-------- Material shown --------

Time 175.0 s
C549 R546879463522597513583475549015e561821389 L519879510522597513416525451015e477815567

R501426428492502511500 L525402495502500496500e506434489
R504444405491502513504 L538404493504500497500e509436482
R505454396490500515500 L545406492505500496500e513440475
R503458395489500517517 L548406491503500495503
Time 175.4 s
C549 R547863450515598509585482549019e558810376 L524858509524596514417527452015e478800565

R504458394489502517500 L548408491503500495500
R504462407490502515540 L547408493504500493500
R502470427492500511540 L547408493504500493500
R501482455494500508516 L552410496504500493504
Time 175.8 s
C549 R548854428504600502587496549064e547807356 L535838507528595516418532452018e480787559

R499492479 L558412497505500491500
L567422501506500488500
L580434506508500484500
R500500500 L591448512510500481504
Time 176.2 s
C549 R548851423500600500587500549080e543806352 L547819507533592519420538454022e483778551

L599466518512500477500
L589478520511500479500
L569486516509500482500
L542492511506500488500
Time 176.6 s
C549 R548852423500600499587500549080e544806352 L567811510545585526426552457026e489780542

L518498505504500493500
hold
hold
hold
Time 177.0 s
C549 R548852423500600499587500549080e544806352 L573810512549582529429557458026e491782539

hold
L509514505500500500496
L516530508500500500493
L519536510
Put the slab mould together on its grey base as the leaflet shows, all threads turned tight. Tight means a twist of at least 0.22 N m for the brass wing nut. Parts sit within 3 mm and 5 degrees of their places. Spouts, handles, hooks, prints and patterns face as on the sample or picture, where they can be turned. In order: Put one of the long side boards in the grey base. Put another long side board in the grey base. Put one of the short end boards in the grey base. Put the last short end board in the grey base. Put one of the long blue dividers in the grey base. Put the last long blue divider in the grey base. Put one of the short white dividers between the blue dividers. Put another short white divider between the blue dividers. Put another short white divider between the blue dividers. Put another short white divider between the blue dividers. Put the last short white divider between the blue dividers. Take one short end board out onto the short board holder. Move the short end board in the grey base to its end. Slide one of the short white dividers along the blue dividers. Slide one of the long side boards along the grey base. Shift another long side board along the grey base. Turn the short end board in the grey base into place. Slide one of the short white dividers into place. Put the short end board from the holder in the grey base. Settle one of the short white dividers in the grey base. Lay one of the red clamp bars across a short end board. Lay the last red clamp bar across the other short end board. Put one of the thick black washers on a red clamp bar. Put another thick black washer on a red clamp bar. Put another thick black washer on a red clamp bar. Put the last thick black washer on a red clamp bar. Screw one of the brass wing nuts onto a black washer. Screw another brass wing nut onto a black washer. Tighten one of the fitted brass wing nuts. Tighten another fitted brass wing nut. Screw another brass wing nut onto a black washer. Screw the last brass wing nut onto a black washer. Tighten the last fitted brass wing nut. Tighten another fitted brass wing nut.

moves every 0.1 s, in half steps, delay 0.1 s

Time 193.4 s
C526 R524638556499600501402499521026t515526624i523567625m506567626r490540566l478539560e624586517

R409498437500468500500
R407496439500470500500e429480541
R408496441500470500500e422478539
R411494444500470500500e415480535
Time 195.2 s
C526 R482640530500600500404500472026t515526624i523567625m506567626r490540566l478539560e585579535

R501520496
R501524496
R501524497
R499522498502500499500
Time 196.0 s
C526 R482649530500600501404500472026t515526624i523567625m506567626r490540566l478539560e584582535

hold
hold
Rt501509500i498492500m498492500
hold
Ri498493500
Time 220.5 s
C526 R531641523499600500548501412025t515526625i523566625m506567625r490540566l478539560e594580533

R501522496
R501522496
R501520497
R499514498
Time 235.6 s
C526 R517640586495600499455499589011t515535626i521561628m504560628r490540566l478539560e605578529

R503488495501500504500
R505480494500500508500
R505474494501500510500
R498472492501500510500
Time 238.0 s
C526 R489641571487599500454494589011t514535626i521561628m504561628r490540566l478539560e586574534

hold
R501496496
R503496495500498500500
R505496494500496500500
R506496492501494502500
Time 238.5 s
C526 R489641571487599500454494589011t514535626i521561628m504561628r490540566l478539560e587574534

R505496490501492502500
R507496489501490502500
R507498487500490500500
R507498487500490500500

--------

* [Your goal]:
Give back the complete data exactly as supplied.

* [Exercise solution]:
Time 175.0 s
C549 R546879463522597513583475549015e561821389 L519879510522597513416525451015e477815567

R501426428492502511500 L525402495502500496500e506434489
R504444405491502513504 L538404493504500497500e509436482
R505454396490500515500 L545406492505500496500e513440475
R503458395489500517517 L548406491503500495503
Time 175.4 s
C549 R547863450515598509585482549019e558810376 L524858509524596514417527452015e478800565

R504458394489502517500 L548408491503500495500
R504462407490502515540 L547408493504500493500
R502470427492500511540 L547408493504500493500
R501482455494500508516 L552410496504500493504
Time 175.8 s
C549 R548854428504600502587496549064e547807356 L535838507528595516418532452018e480787559

R499492479 L558412497505500491500
L567422501506500488500
L580434506508500484500
R500500500 L591448512510500481504
Time 176.2 s
C549 R548851423500600500587500549080e543806352 L547819507533592519420538454022e483778551

L599466518512500477500
L589478520511500479500
L569486516509500482500
L542492511506500488500
Time 176.6 s
C549 R548852423500600499587500549080e544806352 L567811510545585526426552457026e489780542

L518498505504500493500
hold
hold
hold
Time 177.0 s
C549 R548852423500600499587500549080e544806352 L573810512549582529429557458026e491782539

hold
L509514505500500500496
L516530508500500500493
L519536510
Put the slab mould together on its grey base as the leaflet shows, all threads turned tight. Tight means a twist of at least 0.22 N m for the brass wing nut. Parts sit within 3 mm and 5 degrees of their places. Spouts, handles, hooks, prints and patterns face as on the sample or picture, where they can be turned. In order: Put one of the long side boards in the grey base. Put another long side board in the grey base. Put one of the short end boards in the grey base. Put the last short end board in the grey base. Put one of the long blue dividers in the grey base. Put the last long blue divider in the grey base. Put one of the short white dividers between the blue dividers. Put another short white divider between the blue dividers. Put another short white divider between the blue dividers. Put another short white divider between the blue dividers. Put the last short white divider between the blue dividers. Take one short end board out onto the short board holder. Move the short end board in the grey base to its end. Slide one of the short white dividers along the blue dividers. Slide one of the long side boards along the grey base. Shift another long side board along the grey base. Turn the short end board in the grey base into place. Slide one of the short white dividers into place. Put the short end board from the holder in the grey base. Settle one of the short white dividers in the grey base. Lay one of the red clamp bars across a short end board. Lay the last red clamp bar across the other short end board. Put one of the thick black washers on a red clamp bar. Put another thick black washer on a red clamp bar. Put another thick black washer on a red clamp bar. Put the last thick black washer on a red clamp bar. Screw one of the brass wing nuts onto a black washer. Screw another brass wing nut onto a black washer. Tighten one of the fitted brass wing nuts. Tighten another fitted brass wing nut. Screw another brass wing nut onto a black washer. Screw the last brass wing nut onto a black washer. Tighten the last fitted brass wing nut. Tighten another fitted brass wing nut.

moves every 0.1 s, in half steps, delay 0.1 s

Time 193.4 s
C526 R524638556499600501402499521026t515526624i523567625m506567626r490540566l478539560e624586517

R409498437500468500500
R407496439500470500500e429480541
R408496441500470500500e422478539
R411494444500470500500e415480535
Time 195.2 s
C526 R482640530500600500404500472026t515526624i523567625m506567626r490540566l478539560e585579535

R501520496
R501524496
R501524497
R499522498502500499500
Time 196.0 s
C526 R482649530500600501404500472026t515526624i523567625m506567626r490540566l478539560e584582535

hold
hold
Rt501509500i498492500m498492500
hold
Ri498493500
Time 220.5 s
C526 R531641523499600500548501412025t515526625i523566625m506567625r490540566l478539560e594580533

R501522496
R501522496
R501520497
R499514498
Time 235.6 s
C526 R517640586495600499455499589011t515535626i521561628m504560628r490540566l478539560e605578529

R503488495501500504500
R505480494500500508500
R505474494501500510500
R498472492501500510500
Time 238.0 s
C526 R489641571487599500454494589011t514535626i521561628m504561628r490540566l478539560e586574534

hold
R501496496
R503496495500498500500
R505496494500496500500
R506496492501494502500
Time 238.5 s
C526 R489641571487599500454494589011t514535626i521561628m504561628r490540566l478539560e587574534

R505496490501492502500
R507496489501490502500
R507498487500490500500
R507498487500490500500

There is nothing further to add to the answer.